Real time data to incentivise behaviour
Author: Damien Canning, Head of technical sustainability
Costs of renewable energy technologies have been decreasing rapidly in recent years, enabling home and land owners to generate and store their own energy for use or sale back to the energy grid. According to the Department for Business, Energy and Industrial Strategy (BEIS), the share of renewables within the UK’s energy mix increased by 16.7 to 29.4 per cent during 2017 relative to the year before. There is a trend towards decentralisation of the energy system, which will continue to accelerate with improvements in renewable technologies, such as increases in solar panel efficiency (from 17.8 per cent in 2012 to 29.8 per cent in 2016) and as costs continue to decline.
While the upsurge in renewable energy generation is having a positive impact upon the UK’s emissions, intermittency issues mean that multiple storage technologies and incentive mechanisms for balancing demand will need to be developed and optimised to ensure we can keep the lights on during evening periods when the wind isn’t blowing.
In 2017 the UK Government put policy in place which will see the banning of sales of new diesel and petrol vehicles by 2040. This policy places a huge burden on our future energy system, with demand for energy for vehicle charging typically aligning with current peak energy demand.

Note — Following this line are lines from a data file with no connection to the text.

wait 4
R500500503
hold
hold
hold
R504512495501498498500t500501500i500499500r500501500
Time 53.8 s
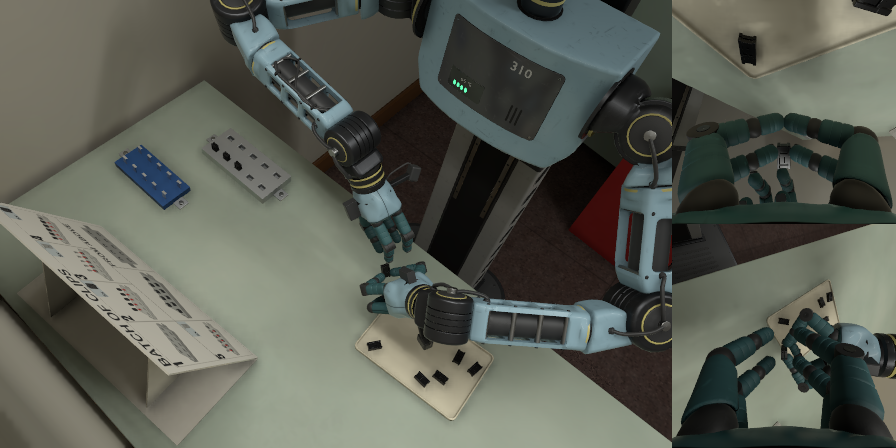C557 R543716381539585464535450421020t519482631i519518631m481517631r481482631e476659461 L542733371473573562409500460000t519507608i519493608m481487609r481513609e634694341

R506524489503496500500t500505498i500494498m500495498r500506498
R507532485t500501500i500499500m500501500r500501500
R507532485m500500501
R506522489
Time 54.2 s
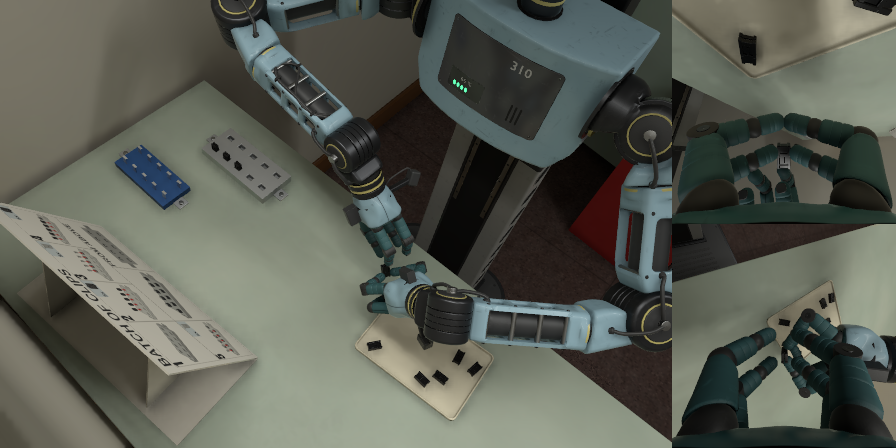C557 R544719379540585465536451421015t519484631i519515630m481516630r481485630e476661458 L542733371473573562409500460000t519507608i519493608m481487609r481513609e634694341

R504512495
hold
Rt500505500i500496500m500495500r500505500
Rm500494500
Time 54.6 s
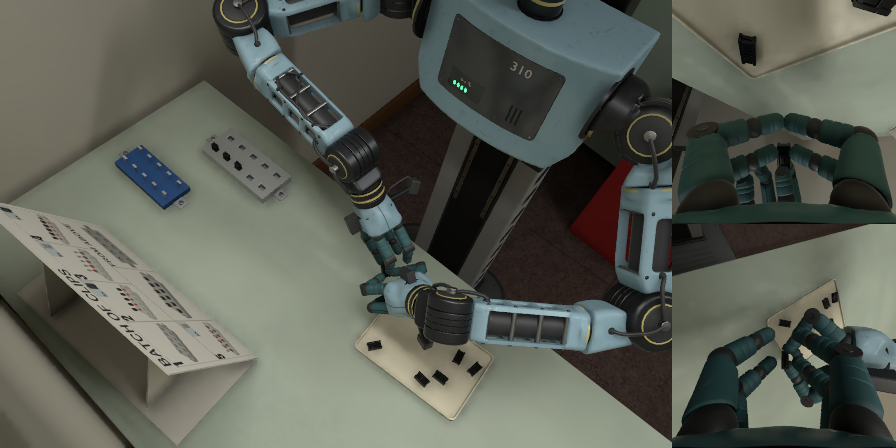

The sheer scale and speed of these changes requires an incredible amount of coordination of actors at all levels within the energy system. In my opinion, such coordination can most effectively be achieved through collection and dissemination of real time capacity, generation, consumption and cost data to enable incentive mechanisms to be developed for installation of additional capacity, shifting of consumption to lower demand times and optimal tariff selection.
In short, there is a need for a tracking technology which not only maintains a record of transactions, but can provide system users with real time price, supply and demand data at a local level so as to incentivise behaviour beneficial to the whole system; enter blockchain, which is an open distributed ledger technology (DLT).

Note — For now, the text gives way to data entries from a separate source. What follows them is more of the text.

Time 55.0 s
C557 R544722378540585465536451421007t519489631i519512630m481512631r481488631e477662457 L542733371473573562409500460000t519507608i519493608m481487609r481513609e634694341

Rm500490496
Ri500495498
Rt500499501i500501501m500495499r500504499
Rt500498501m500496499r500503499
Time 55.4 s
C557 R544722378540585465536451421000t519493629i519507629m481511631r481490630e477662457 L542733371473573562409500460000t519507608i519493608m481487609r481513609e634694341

Distributed ledger technology
Typically, we hear the term blockchain bandied about in connection with cryptocurrencies and financial bubbles. To put it simply, distributed ledger technology (DLT) enables the linking of large amounts of data sources to make meaningful insight. But we believe there is a whole wealth of benefit the underlying DLT can enable, especially within the context of our rapidly decentralising, smart energy networks of the future.
In a nutshell DLT, is a shared, encrypted, decentralised ledger system maintained by a network of computers, or nodes, removing the need for a vast array of intermediaries and privately held data sets, whilst providing real time, tamperproof data to optimise system performance. There are a number of ways in which DLT
can enhance efficiency, cooperation and development of future energy networks while delivering price value for consumers.

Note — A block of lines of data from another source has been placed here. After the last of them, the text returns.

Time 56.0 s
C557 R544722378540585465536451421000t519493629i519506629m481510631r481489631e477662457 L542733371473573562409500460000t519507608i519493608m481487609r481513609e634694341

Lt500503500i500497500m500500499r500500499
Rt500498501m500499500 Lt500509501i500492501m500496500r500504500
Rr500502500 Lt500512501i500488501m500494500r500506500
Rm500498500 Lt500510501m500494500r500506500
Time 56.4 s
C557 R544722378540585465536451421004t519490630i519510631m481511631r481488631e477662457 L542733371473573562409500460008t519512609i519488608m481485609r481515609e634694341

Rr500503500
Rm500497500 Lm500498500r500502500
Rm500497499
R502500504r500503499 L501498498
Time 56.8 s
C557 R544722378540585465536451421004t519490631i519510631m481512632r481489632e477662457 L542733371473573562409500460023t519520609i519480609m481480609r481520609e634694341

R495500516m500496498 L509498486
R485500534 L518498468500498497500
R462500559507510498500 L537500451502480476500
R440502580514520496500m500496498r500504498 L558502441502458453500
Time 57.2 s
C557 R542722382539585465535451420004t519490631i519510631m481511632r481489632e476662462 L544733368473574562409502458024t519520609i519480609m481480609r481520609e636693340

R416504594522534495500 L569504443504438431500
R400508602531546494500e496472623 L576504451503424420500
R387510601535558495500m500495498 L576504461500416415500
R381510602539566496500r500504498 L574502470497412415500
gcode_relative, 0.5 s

My colleagues and I are already providing insight to our clients on emerging opportunities and benefits associated with DLT in the context of future energy systems. We were also recently shortlisted for I3P (Infrastructure Industry Innovation Platform) funding to develop a series of rail sector focused solutions and have developed our own in house DLT application, “lifechain,” which collates health and safety data from across our supply chain, giving project teams insight into emerging trends and potential future issues on the horizon and, crucially, providing trust, security and transparency to all our stakeholders.
This shows how DLT is providing solutions to help meet the critical national needs of the UK’s infrastructure.
According to Eurobat’s 2016 report, homeowners with renewable energy sources only use 30 per cent of the energy they generate and about 60 per cent if they own battery storage as well. Using a DLT solution, this excess energy could be used through localised energy trading networks in which small scale generators can automatically supply their neighbours once their consumption requirements have been satisfied.
The Brooklyn microgrid project is researching the potential of DLT for managing a decentralised peer-to-peer power grid with live tests across 10 homes within a community. Once vehicle-to-grid technology takes off, the role of consumers as providers of energy will only become more enhanced and provide additional streams of value.
DLT can enable management of energy networks through smart contracts. These contracts can provide signals to the energy system to initiate certain transactions based on times, behaviours or any other predefined variables. A smart contract backed system could ensure that efficient energy storage takes place whenever excess energy is generated.
In the reverse situation, where generated output energy is insufficient to meet consumer demands, DLT could directly control network flows through activation of balancing activities, such as storage facilities, to ensure supply meets the excess in demand.
A recent study by Imperial projects a £3-5bn reduction in overall annual costs of running the electricity system if flexibility resources can make a full contribution by 2030. With DLT ensuring system accessibility, transparency and automation this projection could easily become reality.
These are three key benefits which DLT could bring to the energy sector in future. There will likely be benefits available to less tech savvy consumers. Firstly, due to the simplification of transactions through disintermediation and digitisation of all documents, transaction costs could decrease. Additionally, the greater market transparency entailed by DLT solutions would likely lead to lower prices as consumers will be able to marry up their consumption with the most cost-effective tariff based on their behaviours.